Frequently Asked Questions

Why is pandas not enough?

pandas, thanks to its unrivaled speed and flexibility, has emerged as the premier python package for working with labeled arrays. So why are we contributing to further fragmentation in the ecosystem for working with data arrays in Python?

Sometimes, we really want to work with collections of higher dimensional array (ndim > 2), or arrays for which the order of dimensions (e.g., columns vs rows) shouldn’t really matter. For example, climate and weather data is often natively expressed in 4 or more dimensions: time, x, y and z.

Pandas does support N-dimensional panels, but the implementation is very limited:

  • You need to create a new factory type for each dimensionality.
  • You can’t do math between NDPanels with different dimensionality.
  • Each dimension in a NDPanel has a name (e.g., ‘labels’, ‘items’, ‘major_axis’, etc.) but the dimension names refer to order, not their meaning. You can’t specify an operation as to be applied along the “time” axis.

Fundamentally, the N-dimensional panel is limited by its context in pandas’s tabular model, which treats a 2D DataFrame as a collections of 1D Series, a 3D Panel as a collection of 2D DataFrame, and so on. pandas gets a lot of things right, but scientific users need fully multi- dimensional data structures.

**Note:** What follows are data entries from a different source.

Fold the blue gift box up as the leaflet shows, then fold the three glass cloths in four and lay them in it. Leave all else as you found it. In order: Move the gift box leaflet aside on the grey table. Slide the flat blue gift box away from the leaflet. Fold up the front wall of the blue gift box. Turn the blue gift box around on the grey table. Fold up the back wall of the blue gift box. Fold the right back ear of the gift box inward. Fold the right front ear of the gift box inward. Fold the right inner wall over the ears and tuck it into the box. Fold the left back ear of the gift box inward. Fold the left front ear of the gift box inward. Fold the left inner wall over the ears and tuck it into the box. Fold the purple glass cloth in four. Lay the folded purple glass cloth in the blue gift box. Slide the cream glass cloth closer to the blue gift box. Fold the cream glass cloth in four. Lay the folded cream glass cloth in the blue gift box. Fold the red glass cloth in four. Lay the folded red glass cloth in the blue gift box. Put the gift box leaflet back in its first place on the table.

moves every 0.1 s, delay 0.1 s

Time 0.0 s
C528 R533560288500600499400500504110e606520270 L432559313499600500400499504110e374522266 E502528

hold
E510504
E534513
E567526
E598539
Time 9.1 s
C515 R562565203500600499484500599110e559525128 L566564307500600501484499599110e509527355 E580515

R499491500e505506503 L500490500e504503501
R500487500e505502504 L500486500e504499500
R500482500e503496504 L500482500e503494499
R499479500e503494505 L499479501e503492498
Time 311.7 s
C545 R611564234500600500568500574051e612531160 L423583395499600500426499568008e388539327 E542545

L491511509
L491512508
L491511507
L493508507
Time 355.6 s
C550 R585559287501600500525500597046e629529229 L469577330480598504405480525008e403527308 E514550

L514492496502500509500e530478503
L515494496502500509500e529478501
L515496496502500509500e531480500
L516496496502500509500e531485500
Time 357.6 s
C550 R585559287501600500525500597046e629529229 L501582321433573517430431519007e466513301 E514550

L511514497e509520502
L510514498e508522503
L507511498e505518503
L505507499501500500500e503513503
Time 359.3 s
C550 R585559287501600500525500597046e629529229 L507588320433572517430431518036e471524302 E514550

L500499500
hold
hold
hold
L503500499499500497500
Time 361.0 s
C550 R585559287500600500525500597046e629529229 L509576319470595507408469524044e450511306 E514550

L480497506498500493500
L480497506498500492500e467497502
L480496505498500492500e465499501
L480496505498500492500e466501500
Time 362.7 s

Should I use xray instead of pandas?

It’s not an either/or choice! xray provides robust support for converting back and forth between the tabular data-structures of pandas and its own multi-dimensional data-structures.

That said, you should only bother with xray if some aspect of data is fundamentally multi-dimensional. If your data is unstructured or one-dimensional, stick with pandas, which is a more developed toolkit for doing data analysis in Python.

What is your approach to metadata?

We are firm believers in the power of labeled data! In addition to dimensions and coordinates, xray supports arbitrary metadata in the form of global (Dataset) and variable specific (DataArray) attributes (attrs).

Automatic interpretation of labels is powerful but also reduces flexibility. With xray, we draw a firm line between labels that the library understands (dims and coords) and labels for users and user code (attrs). For example, we do not automatically intrepret and enforce units or CF conventions. (An exception is serialization to netCDF with cf_conventions=True.)

An implication of this choice is that we do not propagate attrs through most operations unless explicitly flagged (some methods have a keep_attrs option). Similarly, xray usually drops conflicting attrs when combining arrays and datasets instead of raising an exception, unless explicitly requested with the option compat='identical'. The guiding principle is that metadata should not be allowed to get in the way.

Does xray support out-of-core computation?

Not yet! Distributed and out-of-memory computation is certainly something we’re excited, but for now we have focused on making xray a full-featured tool for in-memory analytics (like pandas).

We have some ideas for what out-of-core support could look like (probably through an library like biggus or Blaze), but we’re not there yet. An intermediate step would be supporting incremental writes to a Dataset linked to a NetCDF file on disk.